In my mind, they are best done by using base 10 floating point fixed-size data types, like a decimal128 (or decQuad).

I say that because I think the API of big.Float (and big,Decimal will certainly be the same) is quite complex.

As an example, for addition:

func (z *Float) Add(x, y *Float) *Float
Add sets z to the rounded sum x+y and returns z. If z's precision is 0, it is changed to the larger of x's or y's precision before the operation.
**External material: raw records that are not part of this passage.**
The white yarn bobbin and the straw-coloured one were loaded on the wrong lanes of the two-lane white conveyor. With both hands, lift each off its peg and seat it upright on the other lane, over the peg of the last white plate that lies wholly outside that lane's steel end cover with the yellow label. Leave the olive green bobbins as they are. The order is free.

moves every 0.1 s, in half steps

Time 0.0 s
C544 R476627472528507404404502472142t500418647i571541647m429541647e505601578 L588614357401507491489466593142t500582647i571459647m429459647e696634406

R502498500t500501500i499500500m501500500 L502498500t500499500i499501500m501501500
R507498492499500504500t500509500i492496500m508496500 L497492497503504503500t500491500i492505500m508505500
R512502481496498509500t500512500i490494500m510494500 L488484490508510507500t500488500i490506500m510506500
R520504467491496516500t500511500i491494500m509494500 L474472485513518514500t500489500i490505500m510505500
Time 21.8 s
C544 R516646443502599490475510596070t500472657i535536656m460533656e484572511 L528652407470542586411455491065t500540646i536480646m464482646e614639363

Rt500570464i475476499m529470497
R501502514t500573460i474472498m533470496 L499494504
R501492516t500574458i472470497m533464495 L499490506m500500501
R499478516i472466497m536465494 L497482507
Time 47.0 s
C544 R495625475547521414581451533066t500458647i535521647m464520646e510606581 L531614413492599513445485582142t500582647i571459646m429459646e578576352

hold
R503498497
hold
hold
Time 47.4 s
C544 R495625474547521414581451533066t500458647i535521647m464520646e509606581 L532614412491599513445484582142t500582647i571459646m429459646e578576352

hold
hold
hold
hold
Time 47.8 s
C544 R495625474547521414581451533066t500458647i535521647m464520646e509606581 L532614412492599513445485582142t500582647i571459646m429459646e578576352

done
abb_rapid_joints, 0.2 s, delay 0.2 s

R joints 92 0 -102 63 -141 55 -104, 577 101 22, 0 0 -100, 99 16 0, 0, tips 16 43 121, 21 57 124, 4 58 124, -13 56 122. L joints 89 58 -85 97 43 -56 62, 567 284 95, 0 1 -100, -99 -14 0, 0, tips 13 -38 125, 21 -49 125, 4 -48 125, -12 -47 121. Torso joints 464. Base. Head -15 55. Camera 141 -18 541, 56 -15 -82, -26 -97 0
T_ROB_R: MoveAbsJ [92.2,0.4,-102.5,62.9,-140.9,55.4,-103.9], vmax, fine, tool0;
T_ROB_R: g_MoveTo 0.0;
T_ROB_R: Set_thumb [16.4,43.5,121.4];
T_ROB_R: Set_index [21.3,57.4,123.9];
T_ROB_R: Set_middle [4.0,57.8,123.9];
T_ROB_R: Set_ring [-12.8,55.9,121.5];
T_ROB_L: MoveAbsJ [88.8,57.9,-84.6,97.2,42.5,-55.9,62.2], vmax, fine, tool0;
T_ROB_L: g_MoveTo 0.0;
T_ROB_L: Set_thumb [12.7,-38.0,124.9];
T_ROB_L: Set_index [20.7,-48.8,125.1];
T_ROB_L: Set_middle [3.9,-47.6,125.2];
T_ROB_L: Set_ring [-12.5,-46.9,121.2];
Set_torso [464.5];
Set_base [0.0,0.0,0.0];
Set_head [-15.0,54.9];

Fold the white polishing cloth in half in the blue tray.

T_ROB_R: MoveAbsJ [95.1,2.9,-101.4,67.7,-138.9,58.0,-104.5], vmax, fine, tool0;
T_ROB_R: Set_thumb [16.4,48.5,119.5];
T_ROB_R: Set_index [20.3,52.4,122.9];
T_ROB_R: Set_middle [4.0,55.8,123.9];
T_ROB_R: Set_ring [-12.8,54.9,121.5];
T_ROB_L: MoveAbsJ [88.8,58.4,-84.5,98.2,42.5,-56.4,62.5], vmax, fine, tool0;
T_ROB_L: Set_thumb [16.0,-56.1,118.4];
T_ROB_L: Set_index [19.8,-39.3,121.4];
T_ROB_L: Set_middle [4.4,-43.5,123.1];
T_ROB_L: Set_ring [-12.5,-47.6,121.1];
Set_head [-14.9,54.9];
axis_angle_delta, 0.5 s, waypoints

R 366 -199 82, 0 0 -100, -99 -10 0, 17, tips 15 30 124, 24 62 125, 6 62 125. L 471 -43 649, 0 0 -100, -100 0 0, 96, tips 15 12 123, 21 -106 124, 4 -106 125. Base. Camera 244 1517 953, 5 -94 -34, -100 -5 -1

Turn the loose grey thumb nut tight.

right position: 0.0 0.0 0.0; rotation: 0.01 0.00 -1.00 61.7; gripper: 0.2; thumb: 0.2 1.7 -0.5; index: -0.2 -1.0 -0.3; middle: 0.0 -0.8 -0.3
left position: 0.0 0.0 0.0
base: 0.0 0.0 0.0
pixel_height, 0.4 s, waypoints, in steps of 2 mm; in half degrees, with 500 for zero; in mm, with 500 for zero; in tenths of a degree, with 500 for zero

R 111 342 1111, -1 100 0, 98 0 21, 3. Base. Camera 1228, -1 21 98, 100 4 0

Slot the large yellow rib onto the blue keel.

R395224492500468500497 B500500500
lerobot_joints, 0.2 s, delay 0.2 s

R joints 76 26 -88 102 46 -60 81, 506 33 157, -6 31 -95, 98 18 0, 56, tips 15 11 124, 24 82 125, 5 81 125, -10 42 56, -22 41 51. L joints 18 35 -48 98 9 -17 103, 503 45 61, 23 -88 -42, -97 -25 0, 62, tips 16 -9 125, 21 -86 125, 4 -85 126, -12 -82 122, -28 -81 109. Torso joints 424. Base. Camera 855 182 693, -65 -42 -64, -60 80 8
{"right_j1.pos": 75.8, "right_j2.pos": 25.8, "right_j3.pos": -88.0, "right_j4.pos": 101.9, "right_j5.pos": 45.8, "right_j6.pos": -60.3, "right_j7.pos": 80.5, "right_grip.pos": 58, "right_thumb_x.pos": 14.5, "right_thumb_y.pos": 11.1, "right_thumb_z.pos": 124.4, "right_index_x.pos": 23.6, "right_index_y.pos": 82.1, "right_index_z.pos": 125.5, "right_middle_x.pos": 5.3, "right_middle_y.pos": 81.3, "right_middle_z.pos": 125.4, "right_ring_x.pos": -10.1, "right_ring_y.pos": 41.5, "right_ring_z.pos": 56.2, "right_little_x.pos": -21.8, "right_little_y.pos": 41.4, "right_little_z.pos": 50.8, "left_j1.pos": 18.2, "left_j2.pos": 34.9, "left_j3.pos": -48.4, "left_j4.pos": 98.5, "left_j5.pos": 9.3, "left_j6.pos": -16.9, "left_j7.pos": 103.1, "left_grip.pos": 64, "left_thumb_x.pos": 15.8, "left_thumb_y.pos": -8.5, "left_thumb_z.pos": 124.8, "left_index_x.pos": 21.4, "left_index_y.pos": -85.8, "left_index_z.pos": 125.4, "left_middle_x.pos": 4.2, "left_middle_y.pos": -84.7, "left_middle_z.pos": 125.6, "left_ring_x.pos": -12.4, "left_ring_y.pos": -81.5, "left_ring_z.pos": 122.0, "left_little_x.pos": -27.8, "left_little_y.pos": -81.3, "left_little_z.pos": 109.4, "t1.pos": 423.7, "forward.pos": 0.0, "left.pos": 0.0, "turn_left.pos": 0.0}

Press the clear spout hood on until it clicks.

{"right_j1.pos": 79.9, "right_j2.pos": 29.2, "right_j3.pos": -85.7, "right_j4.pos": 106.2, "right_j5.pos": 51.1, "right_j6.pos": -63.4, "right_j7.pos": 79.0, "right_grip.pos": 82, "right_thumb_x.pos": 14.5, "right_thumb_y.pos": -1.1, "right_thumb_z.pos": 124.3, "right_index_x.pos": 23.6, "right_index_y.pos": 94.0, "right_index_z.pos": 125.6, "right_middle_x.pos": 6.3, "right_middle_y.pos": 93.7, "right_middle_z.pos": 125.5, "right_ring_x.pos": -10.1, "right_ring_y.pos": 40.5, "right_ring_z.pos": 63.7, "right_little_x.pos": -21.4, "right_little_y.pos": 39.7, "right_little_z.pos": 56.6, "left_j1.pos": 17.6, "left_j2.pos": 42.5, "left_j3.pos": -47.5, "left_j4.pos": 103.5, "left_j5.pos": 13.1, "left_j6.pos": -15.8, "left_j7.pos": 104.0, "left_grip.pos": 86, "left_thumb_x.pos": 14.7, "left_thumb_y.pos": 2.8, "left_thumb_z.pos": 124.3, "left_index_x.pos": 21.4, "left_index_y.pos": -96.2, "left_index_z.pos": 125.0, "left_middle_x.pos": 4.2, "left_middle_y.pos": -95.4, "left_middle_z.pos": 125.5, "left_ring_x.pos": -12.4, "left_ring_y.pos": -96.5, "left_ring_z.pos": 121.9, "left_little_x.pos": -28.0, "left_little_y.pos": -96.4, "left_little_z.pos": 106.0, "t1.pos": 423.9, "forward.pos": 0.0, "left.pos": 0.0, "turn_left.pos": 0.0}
Rounding is performed according to z's precision and rounding mode; and z's accuracy reports the result error relative to the exact (not rounded) result.

You must prepare the result variable with proper precision and rounding mode, and think about it for each arithmetic operation.

With a fixed-size floating point API, and decimal128 data type, all you do would be:

c = context.Add(a, b)

where context contains the rounding mode, and stores computation error of it occurs.
Also, numbers are just values, not pointers.
It would be as simple as working with float64.

The API of big.Float introduces a complexity that is not needed for most financial computation.
We just want that Add, Subtract and Mult don't round the result for numbers in usual range, but store them with the max precision allowed by the fixed-size data type. e.g. 34 significant digits for decimal128.
And if we want to round or truncate the result, we can just call the proper function.

Usual range for monetary values

Assets under management for a large multinational insurance company is:

$265,507,000,000

This figure is the sum of amounts that can have 8 digits after decimal point, because this precision is needed when working with foreign currency conversion.

This means that for a large company, a decimal data type must cope with figures like:

100,000,000,000.00000000, that is, 20 significant digits.

A decimal128 fixed-size data type provides 34 significant digits, which can easily store these figures.
We can even store USA national debt of $18,000,000,000,000 in it with full precision.

When doing financial computation, intermediate calculation can require some more digits, but 34 significant digits is really enough for most real cases financial computation.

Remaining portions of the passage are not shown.